Claire Tyler was the Chair of CAFCASS (Children and Family Court Advisory and Support Service) between 2012 and 2018. She was Vice Chair of the Think Ahead Sub Committee overseeing a new adult mental health social work fast track programme between 2014 and 2017.

Claire Tyler chaired the Values-Based Child and Adolescent Mental Health System Commission, which reported in September 2016.

Between 2007 and 2012, Claire Tyler was the chief executive officer of Relate, the UK's leading relationship support agency between 2007 and 2012. This followed a number of senior positions within Government, the last of which was Director of the Vulnerable Children's Group at the Department for Children, Schools and Families (now the Department for Education). She also chaired the 'Kids in the Middle' coalition, a group of national charities and agony aunts campaigning for better services for separating parents and their children.

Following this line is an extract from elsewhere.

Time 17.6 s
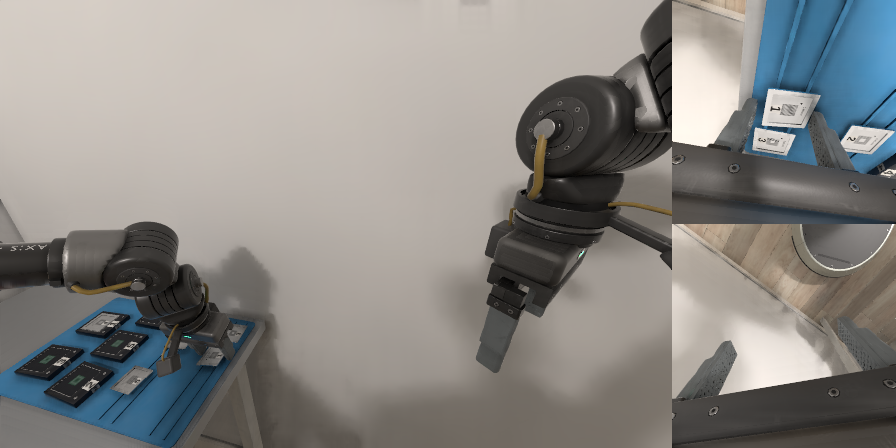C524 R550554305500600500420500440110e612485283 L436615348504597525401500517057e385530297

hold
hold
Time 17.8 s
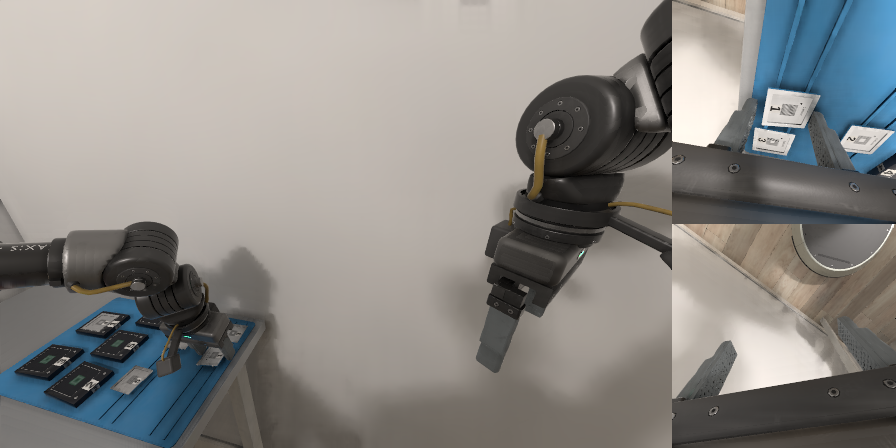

Before then, she had been the Director of the Government's Social Exclusion Unit and a board member of the former Office of the Deputy Prime Minister from April 2002 until June 2006. From July 2000 to April 2002 Claire was the Deputy Chief executive of the Connexions Service.

As a panellist on the BBC Radio 4 programme Any Questions?, on 8 April 2011, she revealed that after graduating from University, she was interviewed in a discreet London location, an interview that she believed was carried out by the Security Services. She was not recruited.

==Honours==
In 2016, she was elected a Fellow of the Academy of Social Sciences (FAcSS).